从唾液DNA提取需要几个步骤:1)收集并存储,2)细胞裂解,3)核糖核酸酶处理,4)沉淀蛋白,5)用乙醇沉淀,6)DNA的补液。该DNA的稳定缓冲液,所述的此前2,没有充分改变功能。没有尝试优化核糖核酸酶处理和DNA补液措施作出。对于每一个剩下的步骤,可能影响产量的几个变量进行鉴定。每个变量都被单独操纵和提高产量和质量统计评估。对于被证实可以改善产率和/或DNA质量的变量的最优值被包括在最终的协议。
Protocol
Representative Results
Discussion
本程序是一个优化的DNA提取的协议,已大大改善了高分子量DNA的产量相比,标准的方法,而不损害DNA的质量。与对产量的大部分影响最大的关键步骤是5.2步,其中包括在乙醇沉淀比任何出版协议审查这里,除了一个没有广泛分布11较长的离心步骤。检测DNA的质量没有改变与该较长的离心关联,表明大部分从唾液采集的可用的DNA是不是退化和高的分子量。
唾液收集在样?…
Divulgations
The authors have nothing to disclose.
Acknowledgements
This work was funded by a National Institutes of Health R01 (DC009453 support to CWB).
Materials
| 15ml Centrifuge Tubes | Fisher | 12-565-268 |
| Cell Lysis Solution | Qiagen | 158908 |
| Proteinase K | Sigma | P6556 |
| Protein Precipitation Solution | Qiagen | 158912 |
| Isopropanol | Fisher | A416-4 |
| Glycogen | EZ-BioResearch | S1003 |
| 70% Ethanol | Fisher | 04-355-305 |
| Tris-EDTA (TE) | Fisher | BP2473-1 |
| NaCl | Fisher | AC194090010 |
| Tris HCl | Fisher | BP1757-100 |
| EDTA(0.5M) Solution | Fisher | 03-500-506 |
| Sodium Dodecyl Sulfate | Fisher | BP166-100 |
| Equipment | ||
| Name of Equipment | Distributor | Catalog# |
| Analog Vortex Mixer | Fisher | 02-215-365 |
| Centrifuge 5810R | Eppendorf | 5811 000.010 |
References
- Quinque, D., Kittler, R., Kayser, M., Stoneking, M., Nasidze, I. Evaluation of saliva as a source of human DNA for population and association studies. Analytical Biochemistry. 353, 272-277 (2006).

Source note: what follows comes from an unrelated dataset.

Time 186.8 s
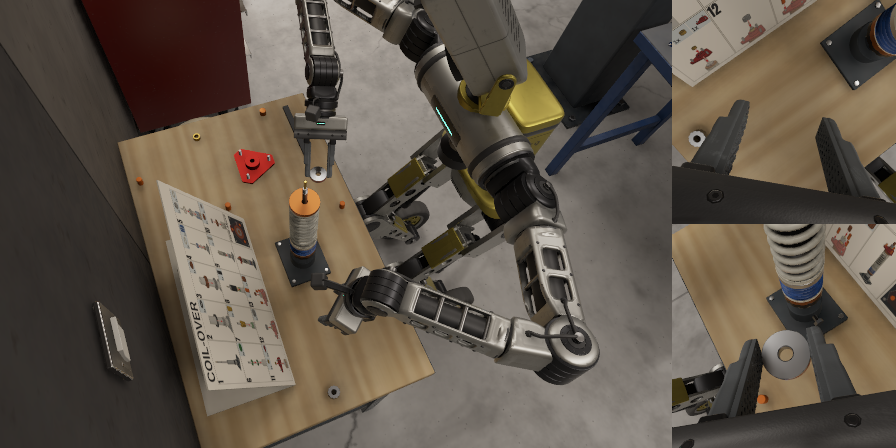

- Min, J. L., et al. High mircosatellite and SNP genotyping success rates established in a large number of genomic DNA samples extracted from mouth swabs and genotypes. Twin Research and Human Genetics. 9, 501-506 (2006).

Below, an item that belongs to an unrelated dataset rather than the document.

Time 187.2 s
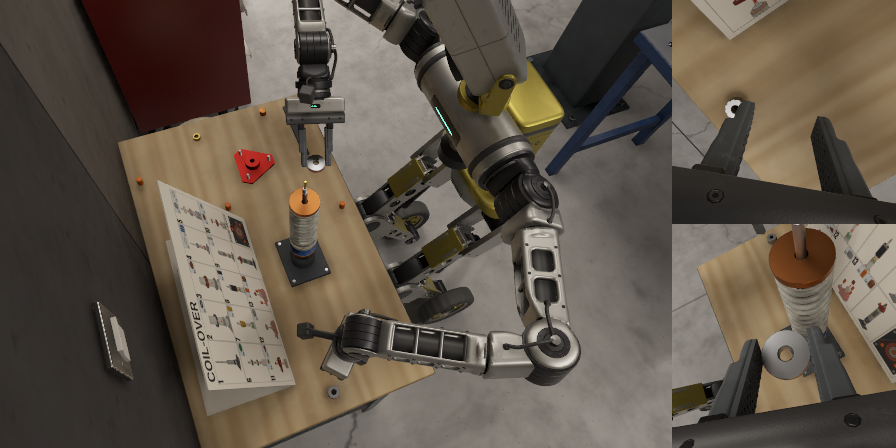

- Dlugos, D. J., Scattergood, T. M., Ferraro, T. N., Berrettinni, W. H., Buono, R. J. Recruitment rates and fear of phlebotomy in pediatric patients in a genetic study of epilepsy. Epilepsy & Behavior. 6, 444-446 (2005).
- Etter, J. F., Neidhart, E., Bertand, S., Malafosse, A., Bertrand, D. Collecting saliva by mail for genetic and cotinine analyses in participants recruited through the internet. European Journal of Epidemiology. 20, 833-838 (2005).
- Hansen, T. V., Simonsen, M. K., Nielsen, F. C., Hundrup, Y. A. Collection of blood, saliva, and buccal cell samples in a pilot study on the danish nurse cohort: Comparison of the response rate and quality of genomic DNA. Cancer Epidemiol Biomarkers Prev. 16, 2072-2076 (2007).
- Van Schie, R. C. A. A., Wilson, M. E. Saliva: A convenient source of DNA for analysis of bi-allelic polymorphisms of fcγ receptor iia (cd32) and fcγ receptor iiib (cd16). Journal of Immunological Methods. 208, 91-101 (1997).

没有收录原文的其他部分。